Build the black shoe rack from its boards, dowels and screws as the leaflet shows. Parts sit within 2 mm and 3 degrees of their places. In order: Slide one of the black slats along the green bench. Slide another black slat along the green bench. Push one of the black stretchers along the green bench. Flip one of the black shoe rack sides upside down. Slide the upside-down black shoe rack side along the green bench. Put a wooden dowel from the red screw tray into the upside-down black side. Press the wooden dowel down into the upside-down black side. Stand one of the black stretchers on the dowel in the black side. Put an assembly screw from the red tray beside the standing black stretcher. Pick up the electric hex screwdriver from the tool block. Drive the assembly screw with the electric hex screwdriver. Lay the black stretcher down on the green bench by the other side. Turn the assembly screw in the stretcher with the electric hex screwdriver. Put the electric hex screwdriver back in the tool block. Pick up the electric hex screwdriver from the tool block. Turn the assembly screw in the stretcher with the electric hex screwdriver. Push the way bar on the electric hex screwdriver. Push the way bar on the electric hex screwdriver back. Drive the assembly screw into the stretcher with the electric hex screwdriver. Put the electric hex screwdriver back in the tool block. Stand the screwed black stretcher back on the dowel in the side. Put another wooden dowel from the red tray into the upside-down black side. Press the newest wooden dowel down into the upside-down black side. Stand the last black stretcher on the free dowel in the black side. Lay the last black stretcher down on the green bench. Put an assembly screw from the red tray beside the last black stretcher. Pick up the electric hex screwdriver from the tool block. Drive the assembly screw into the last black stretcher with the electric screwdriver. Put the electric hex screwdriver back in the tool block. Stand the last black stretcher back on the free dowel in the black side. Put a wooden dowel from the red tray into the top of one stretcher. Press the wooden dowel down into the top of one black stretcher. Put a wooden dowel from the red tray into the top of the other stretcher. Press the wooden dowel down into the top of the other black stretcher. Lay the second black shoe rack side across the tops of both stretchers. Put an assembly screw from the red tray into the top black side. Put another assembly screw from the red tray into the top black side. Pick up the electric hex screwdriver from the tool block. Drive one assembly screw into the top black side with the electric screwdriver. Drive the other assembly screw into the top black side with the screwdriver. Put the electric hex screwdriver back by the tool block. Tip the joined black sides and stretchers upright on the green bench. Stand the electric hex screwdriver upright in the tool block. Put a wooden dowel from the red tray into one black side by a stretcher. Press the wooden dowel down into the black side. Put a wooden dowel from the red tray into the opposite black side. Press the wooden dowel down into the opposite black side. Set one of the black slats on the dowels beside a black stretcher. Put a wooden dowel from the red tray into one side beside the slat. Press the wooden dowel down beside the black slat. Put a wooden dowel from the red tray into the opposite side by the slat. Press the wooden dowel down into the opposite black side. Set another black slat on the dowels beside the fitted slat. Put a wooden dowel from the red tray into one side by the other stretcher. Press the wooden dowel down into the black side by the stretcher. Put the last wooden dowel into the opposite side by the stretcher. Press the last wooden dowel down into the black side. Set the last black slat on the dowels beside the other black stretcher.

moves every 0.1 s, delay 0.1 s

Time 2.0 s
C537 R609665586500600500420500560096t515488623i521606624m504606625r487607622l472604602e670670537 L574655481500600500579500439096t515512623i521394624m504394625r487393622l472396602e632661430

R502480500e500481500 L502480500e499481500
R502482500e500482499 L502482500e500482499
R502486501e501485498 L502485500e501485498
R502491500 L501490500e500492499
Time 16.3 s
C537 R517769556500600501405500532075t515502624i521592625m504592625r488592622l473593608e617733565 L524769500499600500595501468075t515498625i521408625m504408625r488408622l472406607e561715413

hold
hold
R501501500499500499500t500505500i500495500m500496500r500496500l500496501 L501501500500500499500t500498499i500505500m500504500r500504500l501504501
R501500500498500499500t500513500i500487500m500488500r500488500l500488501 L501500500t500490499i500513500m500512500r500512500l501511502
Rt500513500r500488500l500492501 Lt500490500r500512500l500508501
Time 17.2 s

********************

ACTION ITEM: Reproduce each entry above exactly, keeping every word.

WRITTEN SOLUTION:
Build the black shoe rack from its boards, dowels and screws as the leaflet shows. Parts sit within 2 mm and 3 degrees of their places. In order: Slide one of the black slats along the green bench. Slide another black slat along the green bench. Push one of the black stretchers along the green bench. Flip one of the black shoe rack sides upside down. Slide the upside-down black shoe rack side along the green bench. Put a wooden dowel from the red screw tray into the upside-down black side. Press the wooden dowel down into the upside-down black side. Stand one of the black stretchers on the dowel in the black side. Put an assembly screw from the red tray beside the standing black stretcher. Pick up the electric hex screwdriver from the tool block. Drive the assembly screw with the electric hex screwdriver. Lay the black stretcher down on the green bench by the other side. Turn the assembly screw in the stretcher with the electric hex screwdriver. Put the electric hex screwdriver back in the tool block. Pick up the electric hex screwdriver from the tool block. Turn the assembly screw in the stretcher with the electric hex screwdriver. Push the way bar on the electric hex screwdriver. Push the way bar on the electric hex screwdriver back. Drive the assembly screw into the stretcher with the electric hex screwdriver. Put the electric hex screwdriver back in the tool block. Stand the screwed black stretcher back on the dowel in the side. Put another wooden dowel from the red tray into the upside-down black side. Press the newest wooden dowel down into the upside-down black side. Stand the last black stretcher on the free dowel in the black side. Lay the last black stretcher down on the green bench. Put an assembly screw from the red tray beside the last black stretcher. Pick up the electric hex screwdriver from the tool block. Drive the assembly screw into the last black stretcher with the electric screwdriver. Put the electric hex screwdriver back in the tool block. Stand the last black stretcher back on the free dowel in the black side. Put a wooden dowel from the red tray into the top of one stretcher. Press the wooden dowel down into the top of one black stretcher. Put a wooden dowel from the red tray into the top of the other stretcher. Press the wooden dowel down into the top of the other black stretcher. Lay the second black shoe rack side across the tops of both stretchers. Put an assembly screw from the red tray into the top black side. Put another assembly screw from the red tray into the top black side. Pick up the electric hex screwdriver from the tool block. Drive one assembly screw into the top black side with the electric screwdriver. Drive the other assembly screw into the top black side with the screwdriver. Put the electric hex screwdriver back by the tool block. Tip the joined black sides and stretchers upright on the green bench. Stand the electric hex screwdriver upright in the tool block. Put a wooden dowel from the red tray into one black side by a stretcher. Press the wooden dowel down into the black side. Put a wooden dowel from the red tray into the opposite black side. Press the wooden dowel down into the opposite black side. Set one of the black slats on the dowels beside a black stretcher. Put a wooden dowel from the red tray into one side beside the slat. Press the wooden dowel down beside the black slat. Put a wooden dowel from the red tray into the opposite side by the slat. Press the wooden dowel down into the opposite black side. Set another black slat on the dowels beside the fitted slat. Put a wooden dowel from the red tray into one side by the other stretcher. Press the wooden dowel down into the black side by the stretcher. Put the last wooden dowel into the opposite side by the stretcher. Press the last wooden dowel down into the black side. Set the last black slat on the dowels beside the other black stretcher.

moves every 0.1 s, delay 0.1 s

Time 2.0 s
C537 R609665586500600500420500560096t515488623i521606624m504606625r487607622l472604602e670670537 L574655481500600500579500439096t515512623i521394624m504394625r487393622l472396602e632661430

R502480500e500481500 L502480500e499481500
R502482500e500482499 L502482500e500482499
R502486501e501485498 L502485500e501485498
R502491500 L501490500e500492499
Time 16.3 s
C537 R517769556500600501405500532075t515502624i521592625m504592625r488592622l473593608e617733565 L524769500499600500595501468075t515498625i521408625m504408625r488408622l472406607e561715413

hold
hold
R501501500499500499500t500505500i500495500m500496500r500496500l500496501 L501501500500500499500t500498499i500505500m500504500r500504500l501504501
R501500500498500499500t500513500i500487500m500488500r500488500l500488501 L501500500t500490499i500513500m500512500r500512500l501511502
Rt500513500r500488500l500492501 Lt500490500r500512500l500508501
Time 17.2 s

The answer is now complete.